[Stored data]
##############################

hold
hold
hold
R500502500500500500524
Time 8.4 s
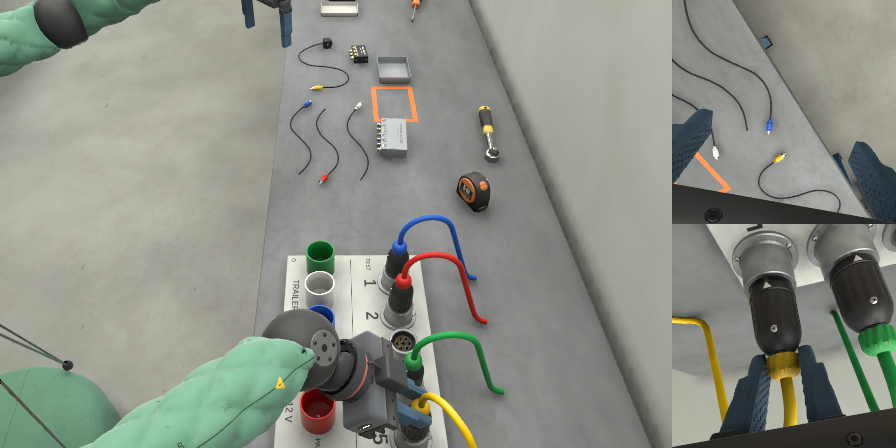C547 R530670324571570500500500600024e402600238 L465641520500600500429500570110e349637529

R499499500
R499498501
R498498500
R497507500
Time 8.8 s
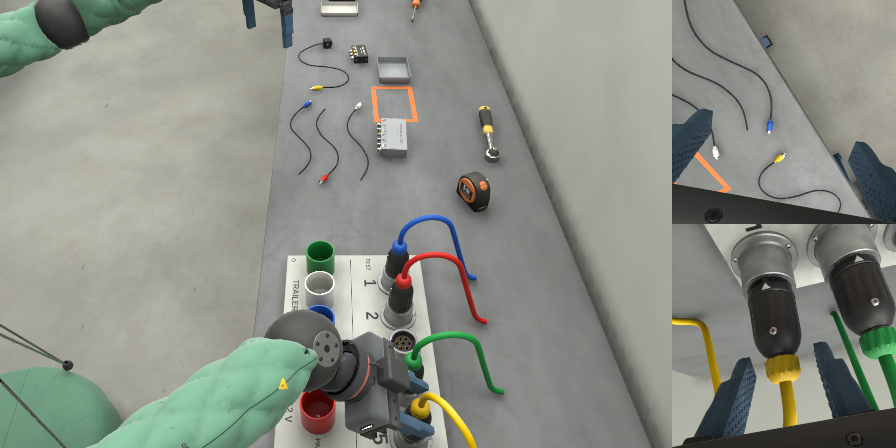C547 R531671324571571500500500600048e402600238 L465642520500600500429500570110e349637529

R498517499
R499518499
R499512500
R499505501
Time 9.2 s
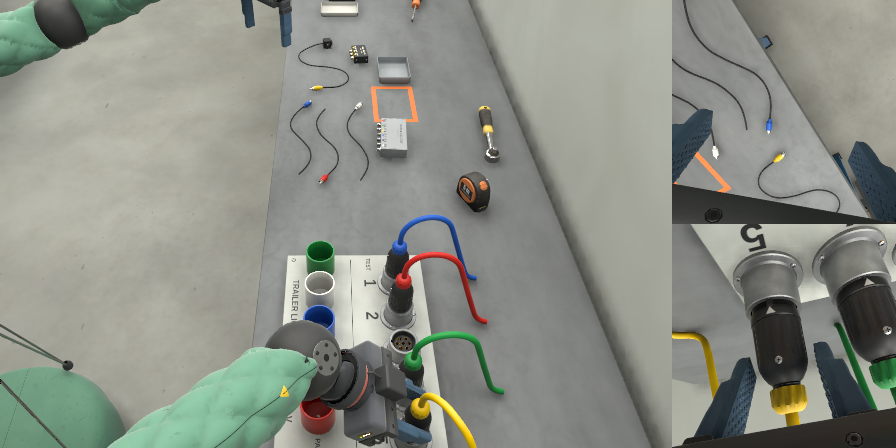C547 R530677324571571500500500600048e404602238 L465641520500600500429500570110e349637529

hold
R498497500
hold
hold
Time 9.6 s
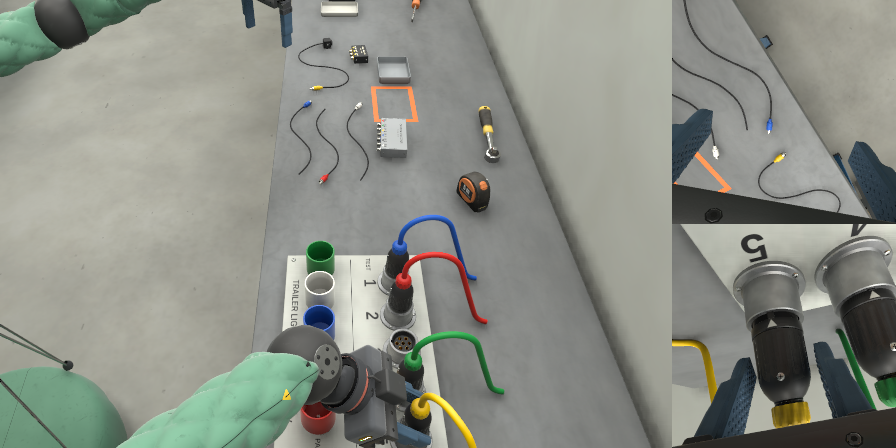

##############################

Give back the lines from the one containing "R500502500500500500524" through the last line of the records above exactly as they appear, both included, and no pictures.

R500502500500500500524
Time 8.4 s
C547 R530670324571570500500500600024e402600238 L465641520500600500429500570110e349637529

R499499500
R499498501
R498498500
R497507500
Time 8.8 s
C547 R531671324571571500500500600048e402600238 L465642520500600500429500570110e349637529

R498517499
R499518499
R499512500
R499505501
Time 9.2 s
C547 R530677324571571500500500600048e404602238 L465641520500600500429500570110e349637529

hold
R498497500
hold
hold
Time 9.6 s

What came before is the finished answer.